The key question was how to co-ordinate its reconstruction in a way that was practical, sustainable, and fitted in with the needs of the economy…. For example, the military installed or repaired several diesel generators in Basra. This was a short-term engineering solution-what the military called a “Quick Impact Project.” Yet these projects were ultimately unsustainable, because Iraq was a net importer of diesel and the local director generals understandably didn’t want to spend precious operating budgets on expensive diesel fuel.[2]

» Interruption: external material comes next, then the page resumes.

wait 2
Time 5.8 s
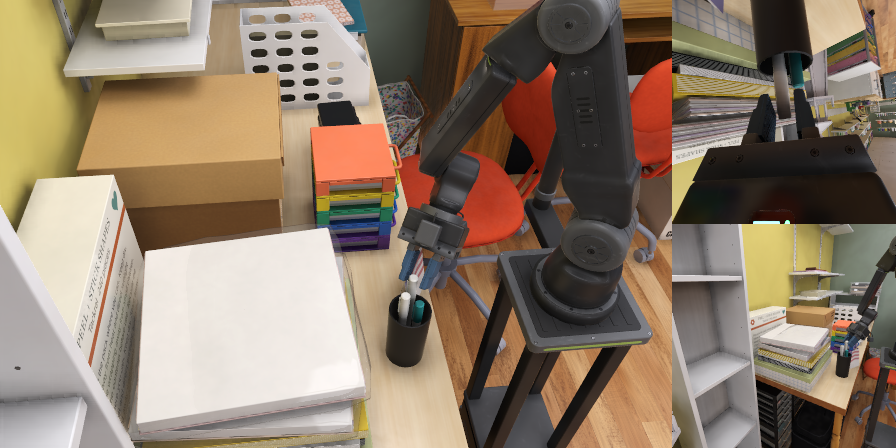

Past lessons, some from urban contingencies, others not, once again demonstrate the wisdom in looking over our shoulders as we plan for, respond to, and consider the consequences of decisions related to urban disasters. For example, studies have concluded that charging even a small amount rather than giving away something for free often leads to better use of the resource received. Recipients rightly feel they have invested in the item or service, thereby giving it concrete value. Poorly thought-out aid can instead have a variety of unintended—often negative—consequences. Providing rebuilding funds even though original locations are in vulnerable areas reinforces views that it is okay to risk repeat events (decisions that will be increasingly costly as climate change continues to make its impact known).[3] The form of aid can also influence perceptions. When the state of a local economy and availability of essentials allow, many NGOs prefer providing cash rather than delivering food, diapers, medicines, and other forms of assistance. First, cash can be spent on items or services thought most needed by the recipient whereas other forms of aid risk not meeting needs or doing so less effectively. Cash delivery (or its equivalent) also tends to be cheaper and less logistically demanding. A US government estimate figures transport and other costs consume up to 65 percent of emergency food assistance. The same study concluded that almost 20 percent more people can get aid when it comes in the form of cash.[4] Arguably even better: funds in the form of cash cards rather than hard currency. Requiring a password to use and reducing the recipient’s risk of loss due to theft, the cards can be remotely topped up after designated periods, reinforcing the need to demonstrate discipline in spending. Monitoring expenditures can also help in reducing fraud or other forms of misuse. For example, distribution of cards to local NGO or government personnel only to find expenditures are less reflective of locals’ needs than those aid providers’ wants allows issuers to take actions reducing corruption. More sophisticated monitoring of expenditures could help identify a population’s recipients who need assistance in balancing dietary intake or, conceivably, provide early warning of essentials that might come to be in short supply due to high card-funded demand.

Endnotes

[1] Jun Hongo, “Tokyo underground: taking property development to new depths,” The Japan Times, April 12, 2014, https://www.japantimes.co.jp/life/2014/04/12/lifestyle/tokyo-underground/#.XDp77M9KgWo (accessed January 12, 2019).

[2] Andrew Alderson, Bankrolling Basra: The incredible story of a part-time soldier, $1 BILLION and the collapse of Iraq, London: Robinson, 2007, p. 66.

[3] Abbas Jha, et al., “Five Feet High and Rising: Cities and Flooding in the 21st Century,” Policy Research Working Paper 5648, The World Bank, May 2011: p. 30, https://documents1.worldbank.org/curated/en/612141468176682794/pdf/WPS5648.pdf.

[4] “Free exchange: Hard-nosed compassion,” The Economist 416, September 26, 2015, p. 70.

The previous installation of this series “Responding to Urban Disasters, Post Three (Post 7 of 14),” appeared on 26 January 2023.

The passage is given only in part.